2021: The Year Of Hydrogen-Powered Vehicles
[Aug. 21, 2020]
Let me clarify this article's title: 2021 is not the year of hydrogen-powered vehicles. Confused? Hang tight and I'll explain why it makes more sense than you think.
First, though, a digression.
For the last two decades, technology pundits have proclaimed that the coming year would be the year of Linux on the desktop. Linux, a free operating system that theoretically could take on the OS giants of Microsoft and Apple, was created in the early 1990s by Linus Torvalds and has spawned hundreds of distributions under the names Ubuntu, Red Hat, Fedora, OpenSUSA, and more. Every year since probably 1998, some in the tech world have declared that the upcoming year would see massive desktop Linux adoption. And it never happened. Until it did. But when it did, it was incredibly different from the original vision.
Google’s Chrome OS is a version of Linux, as is the mobile phone OS Android. Linux is also the backbone of many network systems, and Linux is even integrated into Teslas. Linux is, fact be known, everywhere – even the likes of Microsoft Windows embraces the code.
The transition to Linux took place almost unnoticed because while pundits were eyeing the quintessential “desktop” endgame, technology shifted and the desktop itself lost relevance. In hindsight, the “desktop” terminology more accurately represented the main use case, not literal desktop computers. Today’s main technology use is not the desktop at all, and that’s why you can argue that we now live in the fabled “year of the Linux desktop” without being browbeaten by the fact.
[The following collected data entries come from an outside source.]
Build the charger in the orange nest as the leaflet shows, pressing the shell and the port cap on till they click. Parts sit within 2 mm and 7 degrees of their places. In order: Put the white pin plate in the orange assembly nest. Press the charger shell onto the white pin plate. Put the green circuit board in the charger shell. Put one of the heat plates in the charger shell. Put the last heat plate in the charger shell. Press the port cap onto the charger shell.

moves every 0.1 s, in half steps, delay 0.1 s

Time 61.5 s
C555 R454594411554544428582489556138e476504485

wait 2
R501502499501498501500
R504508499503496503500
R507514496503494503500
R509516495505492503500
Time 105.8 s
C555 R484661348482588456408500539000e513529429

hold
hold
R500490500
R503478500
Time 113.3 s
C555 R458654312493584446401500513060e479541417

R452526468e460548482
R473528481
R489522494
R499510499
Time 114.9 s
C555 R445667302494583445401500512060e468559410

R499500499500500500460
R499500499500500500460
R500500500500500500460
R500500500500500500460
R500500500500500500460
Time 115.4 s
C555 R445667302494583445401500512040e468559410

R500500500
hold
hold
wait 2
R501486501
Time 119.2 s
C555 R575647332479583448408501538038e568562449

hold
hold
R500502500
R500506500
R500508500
To eventually get to the point, this is where hydrogen enters the story. Much in the same way we subtly achieved the year of Linux, hydrogen could very well follow a similar trajectory. Many currently view hydrogen-powered vehicles as offerings from the likes of Honda and Toyota in their Clarity and Mirai with hydrogen fuel cells on board vehicles to supply power to electric motors, but hydrogen-centric Nikola has the potential to flip that paradigm on its head with the concept of hydrogen being generated at fueling stations. Imagine if you will, Nikola's hydrogen concept eventually morphing into locally-created hydrogen powering generators that, in turn, power charging stations for BEVs. In fact, that’s a version of what some electric motorsports series are either currently doing or plan to do in the coming years.
That's not to say hydrogen FCEVs like those developed by BMW (the image at the top of this story is a BMW hydrogen fuel-cell system that holds 6kg of hydrogen and fuels in under five minutes) do not have a place in this imagining of the future. In the same way this story was written on an Android device, edited on Ubuntu, and then uploaded to the web via a Mac, there's going to be room in the road-going economy for multiple technologies living harmoniously. But if some of the current concepts of on-site hydrogen production come to fruition, it could be that no matter whether your vehicle has a fuel cell or contains a stack of batteries, hydrogen might be the fuel source.
And it should also be noted that we’re not waiting on Nikola for this hydrogen push. Indeed, Nikola has been dominating the hydrogen news cycle, but other sizable companies are also betting big on hydrogen, including Cummins.
Is 2021 the year of hydrogen-powered vehicles? Nah. But much like Linux in 1998, we're looking at something that may hold the key to building an incredible future – a future we might not realize is upon us until after it arrives because its form is unlike anything we’d imagined. And that will be the year of hydrogen-powered vehicles.